- Date: 5–10 September
- Edition: 19th
- Surface: Clay
- Location: Seville, Spain

Champions

Singles
- Casper Ruud

Doubles
- Íñigo Cervantes / Oriol Roca Batalla
| Copa Sevilla |

= 2016 Copa Sevilla =

The 2016 Copa Sevilla was a professional tennis tournament played on clay courts. It was the 19th edition of the tournament which was part of the 2016 ATP Challenger Tour. It took place in Seville, Spain between 5 and 10 September 2016.

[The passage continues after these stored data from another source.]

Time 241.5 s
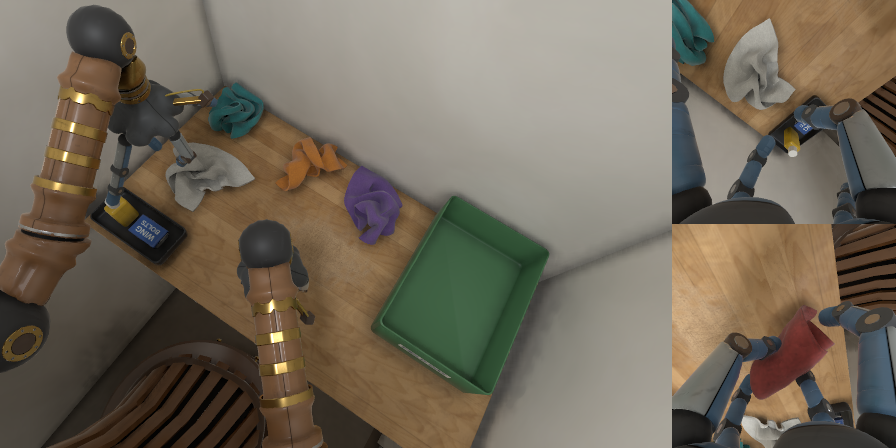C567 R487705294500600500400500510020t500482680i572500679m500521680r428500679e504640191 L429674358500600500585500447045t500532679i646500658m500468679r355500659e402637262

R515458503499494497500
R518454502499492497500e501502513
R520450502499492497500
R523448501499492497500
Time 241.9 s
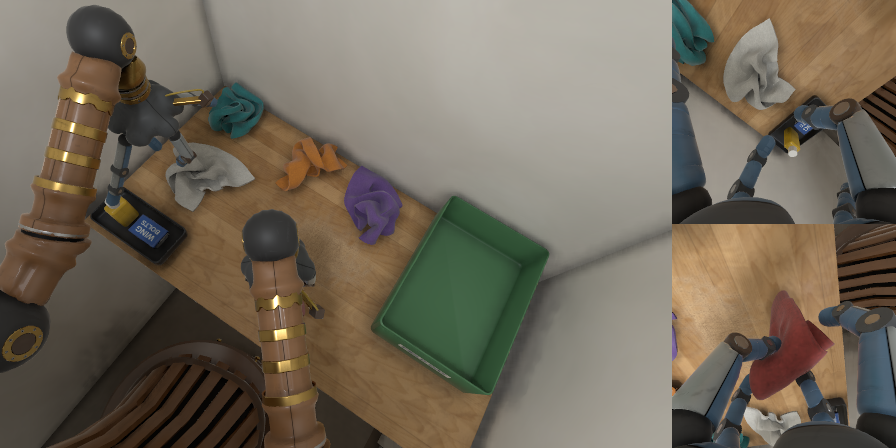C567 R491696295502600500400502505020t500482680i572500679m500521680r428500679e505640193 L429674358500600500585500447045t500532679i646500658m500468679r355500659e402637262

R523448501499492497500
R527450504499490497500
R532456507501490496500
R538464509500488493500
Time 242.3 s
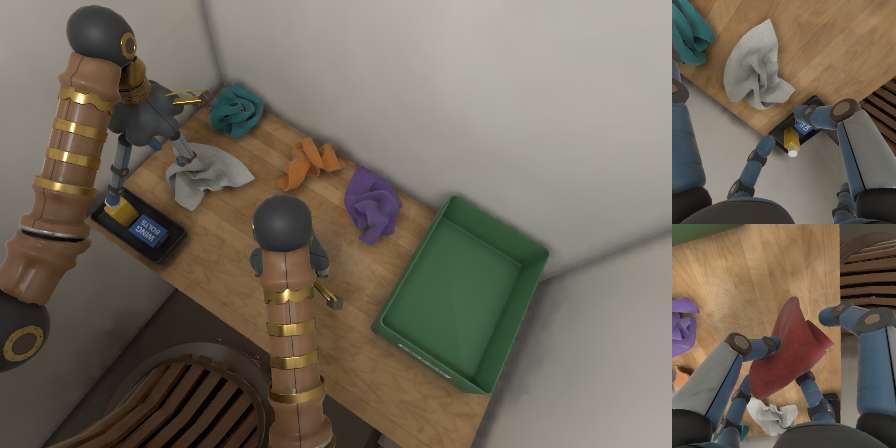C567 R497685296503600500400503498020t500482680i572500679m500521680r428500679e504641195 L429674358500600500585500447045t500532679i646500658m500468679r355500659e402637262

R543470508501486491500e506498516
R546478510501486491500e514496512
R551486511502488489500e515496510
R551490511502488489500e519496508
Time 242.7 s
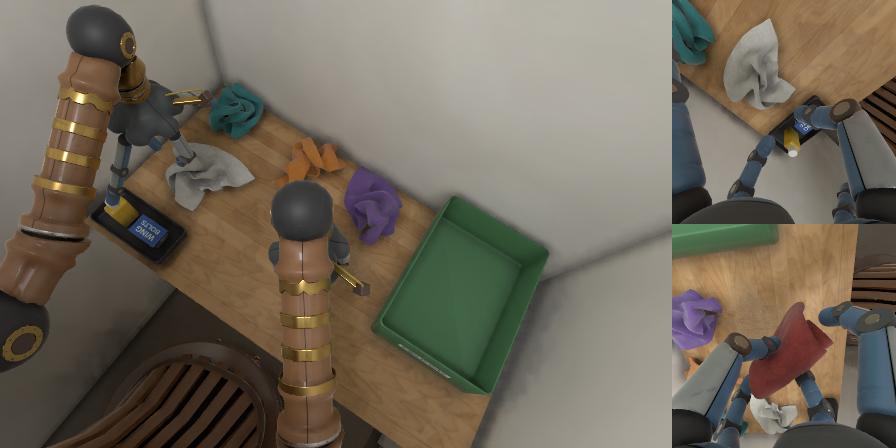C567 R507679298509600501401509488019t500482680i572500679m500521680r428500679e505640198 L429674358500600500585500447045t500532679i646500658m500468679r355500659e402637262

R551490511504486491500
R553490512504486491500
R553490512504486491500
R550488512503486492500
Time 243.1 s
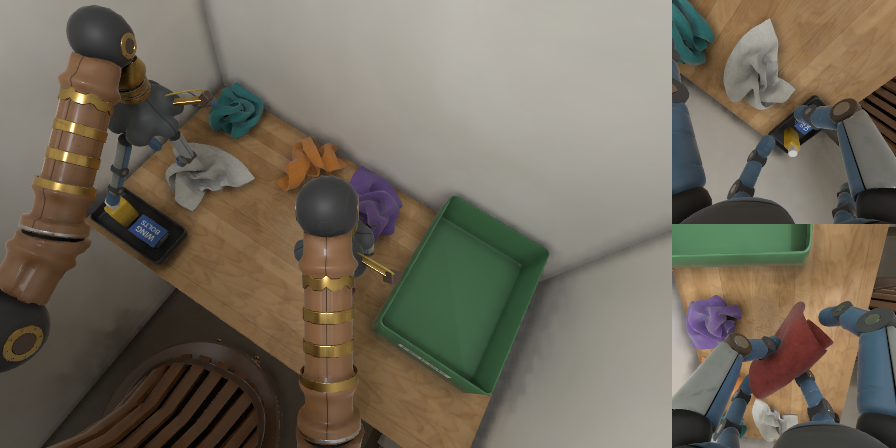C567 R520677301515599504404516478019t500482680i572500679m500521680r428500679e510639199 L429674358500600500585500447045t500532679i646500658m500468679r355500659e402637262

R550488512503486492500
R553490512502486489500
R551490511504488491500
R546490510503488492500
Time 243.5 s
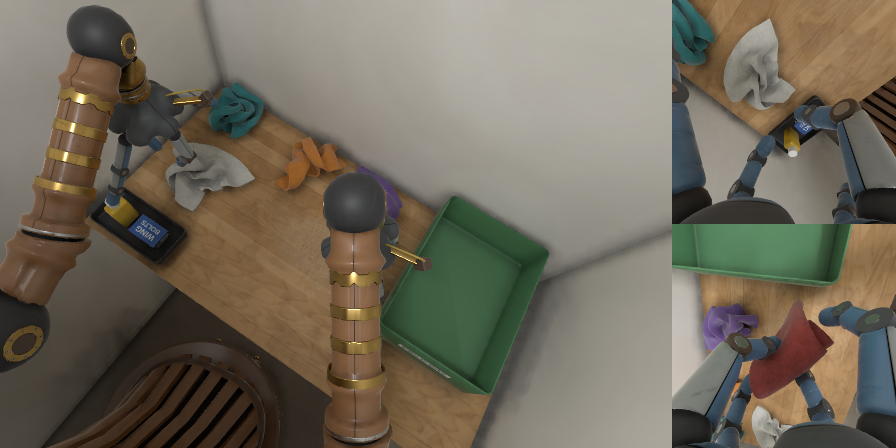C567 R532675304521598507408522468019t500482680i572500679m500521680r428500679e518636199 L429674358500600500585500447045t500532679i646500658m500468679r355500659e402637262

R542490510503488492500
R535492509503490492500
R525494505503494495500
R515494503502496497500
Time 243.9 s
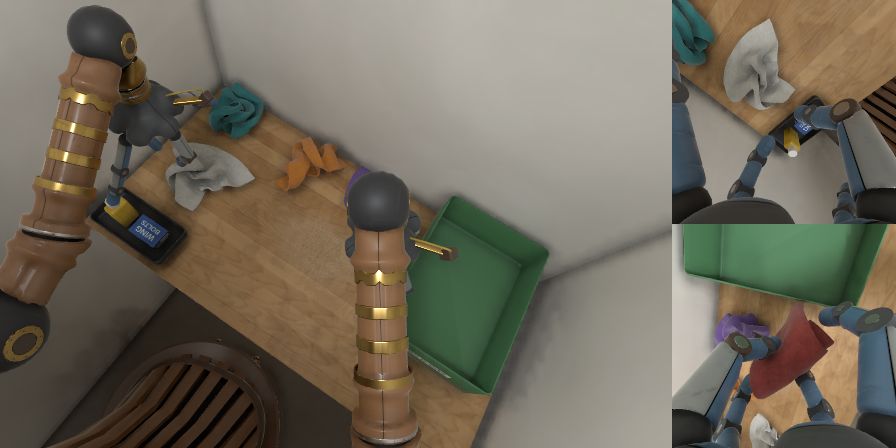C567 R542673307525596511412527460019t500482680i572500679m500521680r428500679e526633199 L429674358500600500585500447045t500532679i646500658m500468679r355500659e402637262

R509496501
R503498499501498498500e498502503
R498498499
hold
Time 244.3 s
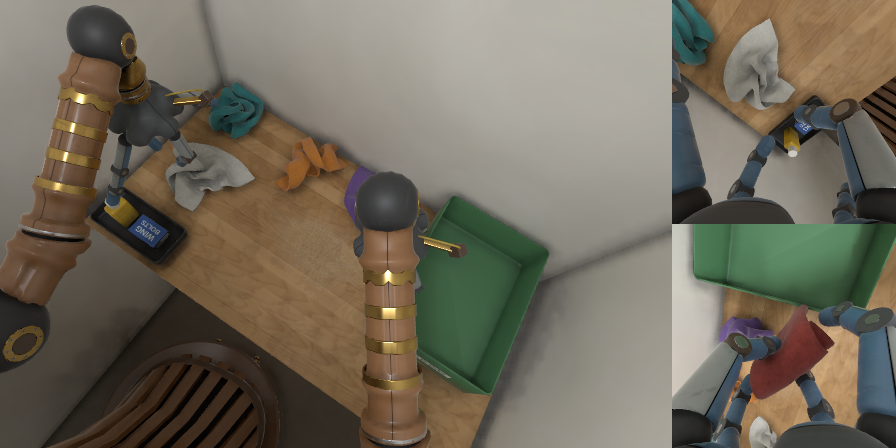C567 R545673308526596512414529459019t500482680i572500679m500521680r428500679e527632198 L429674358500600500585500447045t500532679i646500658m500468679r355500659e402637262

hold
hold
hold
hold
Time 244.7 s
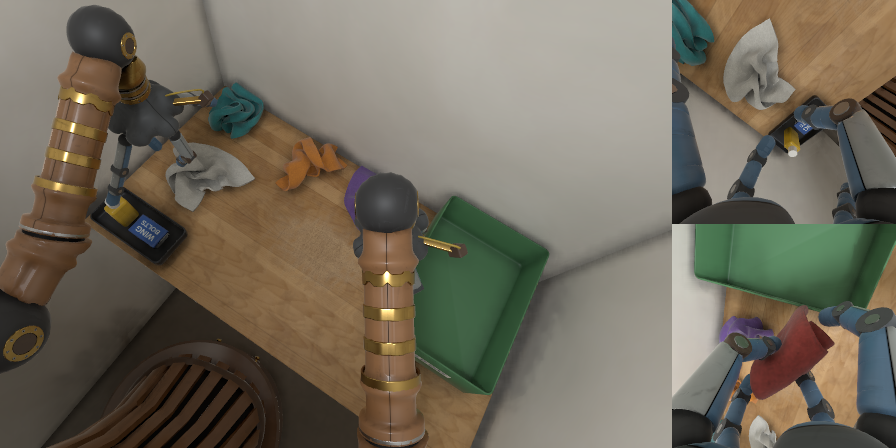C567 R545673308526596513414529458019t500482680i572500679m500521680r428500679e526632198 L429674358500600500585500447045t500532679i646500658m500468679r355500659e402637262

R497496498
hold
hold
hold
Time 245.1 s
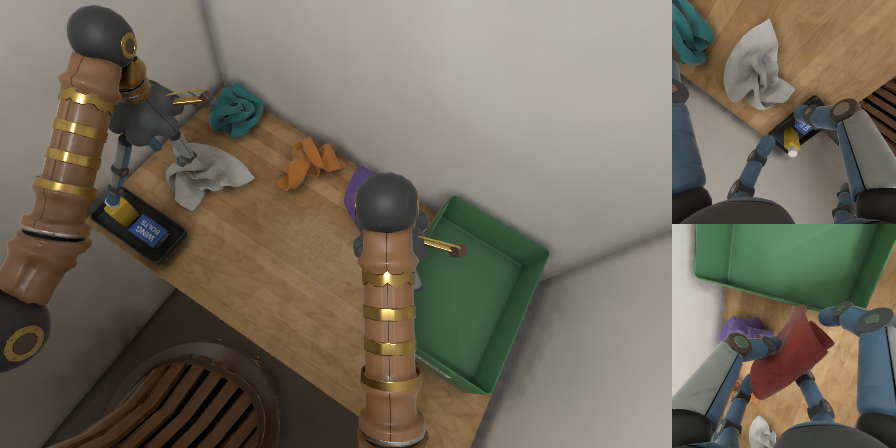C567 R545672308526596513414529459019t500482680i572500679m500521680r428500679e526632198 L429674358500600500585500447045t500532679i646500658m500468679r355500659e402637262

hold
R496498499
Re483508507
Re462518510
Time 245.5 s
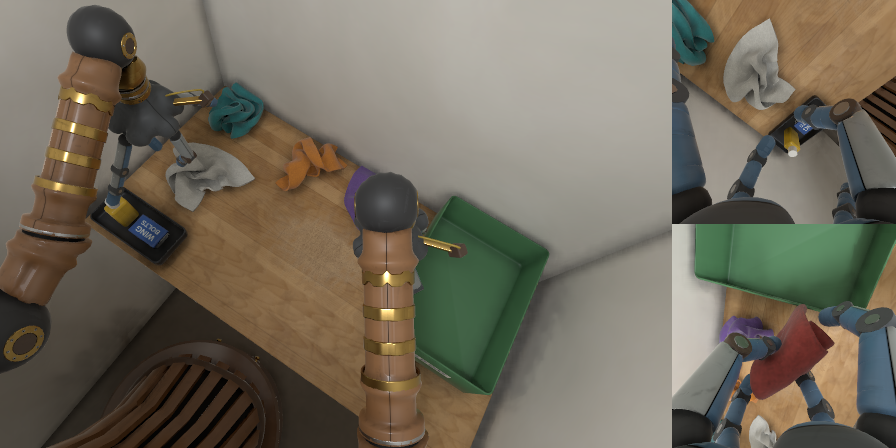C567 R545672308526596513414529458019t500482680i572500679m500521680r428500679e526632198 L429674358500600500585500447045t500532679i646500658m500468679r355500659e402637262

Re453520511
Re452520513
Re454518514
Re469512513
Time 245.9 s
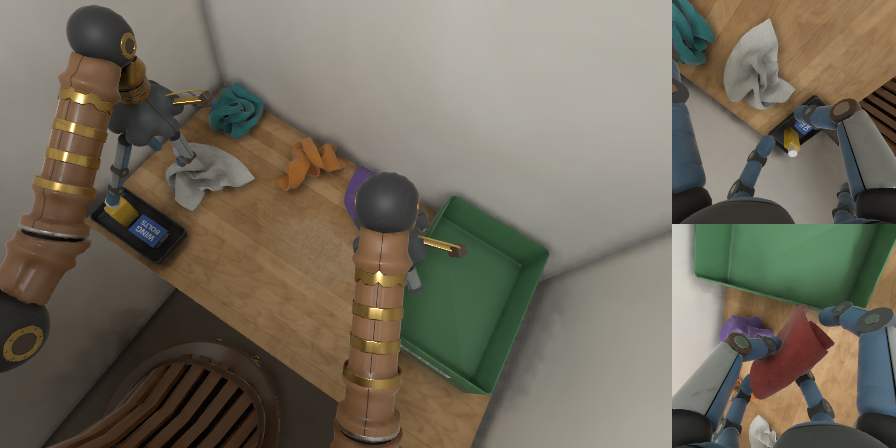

==Singles main-draw entrants==

===Seeds===

| Country | Player | Rank^{1} | Seed |
|---|---|---|---|
| ESP | Íñigo Cervantes | 75 | 1 |
| AUT | Gerald Melzer | 88 | 2 |
| JPN | Taro Daniel | 101 | 3 |
| ESP | Daniel Gimeno Traver | 118 | 4 |
| SVK | Andrej Martin | 124 | 5 |
| BEL | Arthur De Greef | 138 | 6 |
| ESP | Rubén Ramírez Hidalgo | 148 | 7 |
| ESP | Enrique López Pérez | 177 | 8 |

- ^{1} Rankings are as of August 29, 2016.

===Other entrants===
The following players received wildcards into the singles main draw:
- ESP Pedro Martínez
- ESP Ricardo Ojeda Lara
- ESP Carlos Taberner
- ESP Pablo Andújar

The following player received entry into the singles main draw with a protected ranking:
- BRA Fabiano de Paula

The following players received entry from the qualifying draw:
- ESP Pol Toledo Bagué
- AUS Christopher O'Connell
- CHI Bastián Malla
- NOR Casper Ruud

The following player entered as a lucky loser:
- ESP Roberto Ortega-Olmedo

==Champions==

===Singles===

- NOR Casper Ruud def. JPN Taro Daniel, 6–3, 6–4.

===Doubles===

- ESP Íñigo Cervantes / ESP Oriol Roca Batalla def. URU Ariel Behar / ESP Enrique López Pérez, 6–2, 6–5 RET.